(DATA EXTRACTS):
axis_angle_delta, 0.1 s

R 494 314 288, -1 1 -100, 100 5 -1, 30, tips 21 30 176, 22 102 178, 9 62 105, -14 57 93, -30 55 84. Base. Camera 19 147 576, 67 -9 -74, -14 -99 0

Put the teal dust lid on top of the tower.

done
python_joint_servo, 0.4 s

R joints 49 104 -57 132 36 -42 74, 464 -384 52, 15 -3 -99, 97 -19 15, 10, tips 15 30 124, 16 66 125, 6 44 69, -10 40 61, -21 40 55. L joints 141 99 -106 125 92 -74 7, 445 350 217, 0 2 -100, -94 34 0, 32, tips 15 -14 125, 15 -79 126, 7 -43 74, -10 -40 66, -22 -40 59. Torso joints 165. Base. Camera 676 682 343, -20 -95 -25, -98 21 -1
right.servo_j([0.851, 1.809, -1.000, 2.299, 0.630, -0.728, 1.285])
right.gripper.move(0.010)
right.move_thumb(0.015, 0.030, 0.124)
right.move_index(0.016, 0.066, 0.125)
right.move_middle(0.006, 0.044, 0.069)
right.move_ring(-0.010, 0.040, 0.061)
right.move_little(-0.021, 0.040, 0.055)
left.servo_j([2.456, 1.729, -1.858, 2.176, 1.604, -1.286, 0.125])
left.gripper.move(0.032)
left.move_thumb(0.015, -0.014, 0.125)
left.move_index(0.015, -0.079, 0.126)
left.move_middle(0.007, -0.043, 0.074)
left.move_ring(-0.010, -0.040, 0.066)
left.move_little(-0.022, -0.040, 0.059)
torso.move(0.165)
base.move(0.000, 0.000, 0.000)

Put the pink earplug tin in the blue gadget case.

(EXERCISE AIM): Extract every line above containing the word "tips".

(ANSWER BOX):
R 494 314 288, -1 1 -100, 100 5 -1, 30, tips 21 30 176, 22 102 178, 9 62 105, -14 57 93, -30 55 84. Base. Camera 19 147 576, 67 -9 -74, -14 -99 0
R joints 49 104 -57 132 36 -42 74, 464 -384 52, 15 -3 -99, 97 -19 15, 10, tips 15 30 124, 16 66 125, 6 44 69, -10 40 61, -21 40 55. L joints 141 99 -106 125 92 -74 7, 445 350 217, 0 2 -100, -94 34 0, 32, tips 15 -14 125, 15 -79 126, 7 -43 74, -10 -40 66, -22 -40 59. Torso joints 165. Base. Camera 676 682 343, -20 -95 -25, -98 21 -1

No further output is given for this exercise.